In his latest book, Fr Martin describes his entry to Clonliffe College on September 11, 1959 and said that when the gate was closed behind him, what was called “the world” was consigned to a reservoir of memories.
“We straddled two worlds. We counted the days on our calendars until the next holiday, just as I had done in boarding school. We were hardly seeking that ‘chastity of the mind’ that demanded a cutting of former ties like the severing the umbilical cord of a newly born baby.
“As we entered Clonliffe, the interior battle in the desert of the mind, that is a prelude to holiness, was well below the horizon of our consciousness. We knew nothing of doing battle with our interior demons. All that would came later, I suspect that for most of us, it came well after ordination,” he stated.
“I don’t think I was ever really happy, I could never live up to my own idealism. By constantly falling short of the goals I set, I became a bit dispirited.
“We all adopted a new clerical garb. A long black serge dress like garment called a soutane. I felt uneasy, like a person who had been asked to accept a part in a play with which he is totally unfamiliar.
“I was wearing a costume not of my own choosing. We had left the ‘world’ behind. The world was a contaminated place. Toxic. The Church has always fallen to the temptation to define boundaries between itself and the world,” he added.
In the book, he recalls, surprisingly, that celibacy was seldom a topic of chat or debate among seminarians. He says it was like there was a suspected ghost that clerics couldn’t admit caused inner fear and apprehension. He describes the topic as a proverbial elephant in the kitchen that no one mentions.
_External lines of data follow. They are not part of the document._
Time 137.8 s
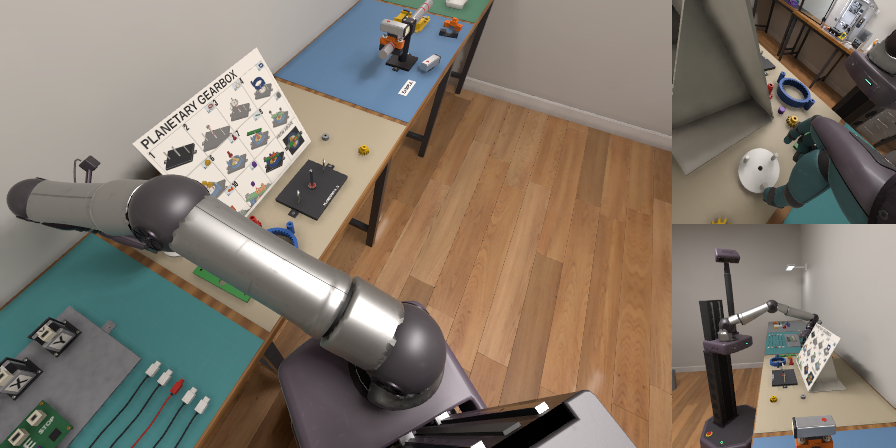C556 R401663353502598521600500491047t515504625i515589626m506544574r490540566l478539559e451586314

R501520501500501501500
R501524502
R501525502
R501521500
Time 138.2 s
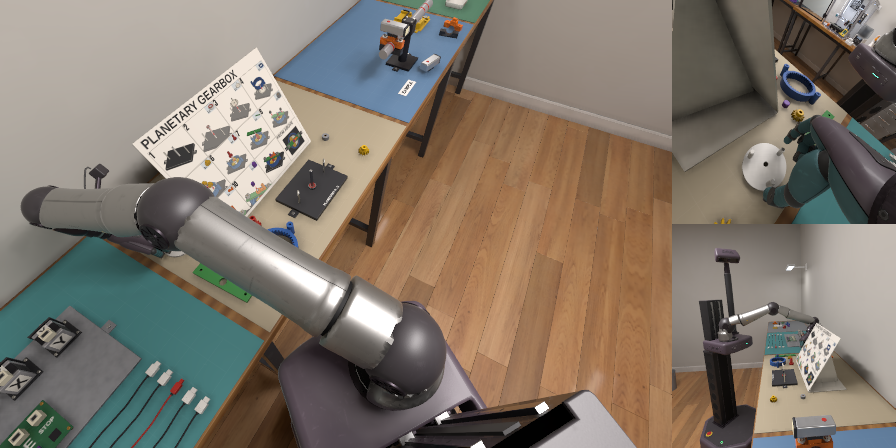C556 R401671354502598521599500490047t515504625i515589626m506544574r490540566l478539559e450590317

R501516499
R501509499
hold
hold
In his six years in Clonliffe, he only recalls two talks on celibacy.
Apart from the sentence, “even an elephant sleeps after intercourse,” the content of each deserted his memory completely. He knew several student clerics developed an obsessive fear of sexuality.
“Sex was like a nuclear cauldron, within which lay explosive possibilities for sinning, thereby making us unsuitable to be priests. Bad thoughts, masturbation, forbidden fantasies, burrowed into the mind.
“On one occasion, I now embarrassingly recall tearing pages from a book lest they continue to fuel fantasies of forbidden pleasures. Weekly confession was always a painful experience. Its healing effects were never more than transitory,” he states.
On one occasion, the archbishop advised him if he ever found himself alone in a room with a woman to make sure the door remained opened. This left Martin puzzled. Was it that women were a source of temptation to be kept strictly at arms’ length?
He says clerical students were aware that the type of stress involved in accepting a life of celibacy looks quite different from within the walls of a community of congenial fellow celibates and from the point of view of a solitary bachelor in a parish of families. He says a cold shower was never enough to reconcile the differences.
No Second Chance: Reflections of a Dublin Priest is now available in bookshops.